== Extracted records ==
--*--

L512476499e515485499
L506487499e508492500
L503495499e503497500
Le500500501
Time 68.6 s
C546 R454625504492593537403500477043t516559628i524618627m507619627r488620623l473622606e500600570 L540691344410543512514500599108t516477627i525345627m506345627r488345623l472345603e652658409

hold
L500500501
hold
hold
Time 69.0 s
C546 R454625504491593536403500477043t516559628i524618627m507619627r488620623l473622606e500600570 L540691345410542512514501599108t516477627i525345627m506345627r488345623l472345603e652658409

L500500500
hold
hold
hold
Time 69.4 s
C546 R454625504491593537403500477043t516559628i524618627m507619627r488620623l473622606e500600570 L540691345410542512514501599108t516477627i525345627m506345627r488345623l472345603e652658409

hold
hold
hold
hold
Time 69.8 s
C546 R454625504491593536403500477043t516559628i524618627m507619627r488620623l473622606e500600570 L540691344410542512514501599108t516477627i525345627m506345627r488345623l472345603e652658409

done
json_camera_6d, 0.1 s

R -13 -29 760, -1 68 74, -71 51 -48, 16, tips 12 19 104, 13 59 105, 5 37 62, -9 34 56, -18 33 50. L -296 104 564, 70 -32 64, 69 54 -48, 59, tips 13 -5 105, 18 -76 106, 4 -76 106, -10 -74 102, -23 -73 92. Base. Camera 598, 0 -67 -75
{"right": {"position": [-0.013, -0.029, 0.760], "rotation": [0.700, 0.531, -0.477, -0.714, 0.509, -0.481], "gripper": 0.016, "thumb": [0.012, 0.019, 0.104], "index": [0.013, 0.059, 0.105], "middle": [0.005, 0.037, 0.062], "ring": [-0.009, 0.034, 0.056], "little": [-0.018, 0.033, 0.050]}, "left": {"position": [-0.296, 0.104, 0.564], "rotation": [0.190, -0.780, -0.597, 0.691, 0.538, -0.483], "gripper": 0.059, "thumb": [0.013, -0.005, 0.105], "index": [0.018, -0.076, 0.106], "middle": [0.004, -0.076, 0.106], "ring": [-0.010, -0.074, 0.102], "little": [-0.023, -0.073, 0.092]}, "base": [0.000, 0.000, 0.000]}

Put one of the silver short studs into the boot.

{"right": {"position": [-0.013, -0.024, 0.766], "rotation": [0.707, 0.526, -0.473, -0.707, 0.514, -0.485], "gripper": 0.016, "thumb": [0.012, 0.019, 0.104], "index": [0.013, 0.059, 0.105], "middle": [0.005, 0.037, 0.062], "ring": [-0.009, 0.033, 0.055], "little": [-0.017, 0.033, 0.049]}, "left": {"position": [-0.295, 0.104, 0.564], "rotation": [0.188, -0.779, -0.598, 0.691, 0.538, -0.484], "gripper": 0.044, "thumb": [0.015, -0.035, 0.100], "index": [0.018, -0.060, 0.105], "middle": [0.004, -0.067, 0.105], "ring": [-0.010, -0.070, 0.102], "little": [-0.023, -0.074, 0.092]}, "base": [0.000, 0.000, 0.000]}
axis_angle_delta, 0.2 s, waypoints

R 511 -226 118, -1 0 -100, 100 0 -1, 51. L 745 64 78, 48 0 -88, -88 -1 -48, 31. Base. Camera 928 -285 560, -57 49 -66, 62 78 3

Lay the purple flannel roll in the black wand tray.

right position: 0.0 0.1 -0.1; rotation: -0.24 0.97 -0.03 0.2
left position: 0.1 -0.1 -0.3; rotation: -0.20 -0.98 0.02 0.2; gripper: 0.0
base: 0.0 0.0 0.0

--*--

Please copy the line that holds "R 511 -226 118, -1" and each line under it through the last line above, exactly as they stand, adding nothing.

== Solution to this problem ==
R 511 -226 118, -1 0 -100, 100 0 -1, 51. L 745 64 78, 48 0 -88, -88 -1 -48, 31. Base. Camera 928 -285 560, -57 49 -66, 62 78 3

Lay the purple flannel roll in the black wand tray.

right position: 0.0 0.1 -0.1; rotation: -0.24 0.97 -0.03 0.2
left position: 0.1 -0.1 -0.3; rotation: -0.20 -0.98 0.02 0.2; gripper: 0.0
base: 0.0 0.0 0.0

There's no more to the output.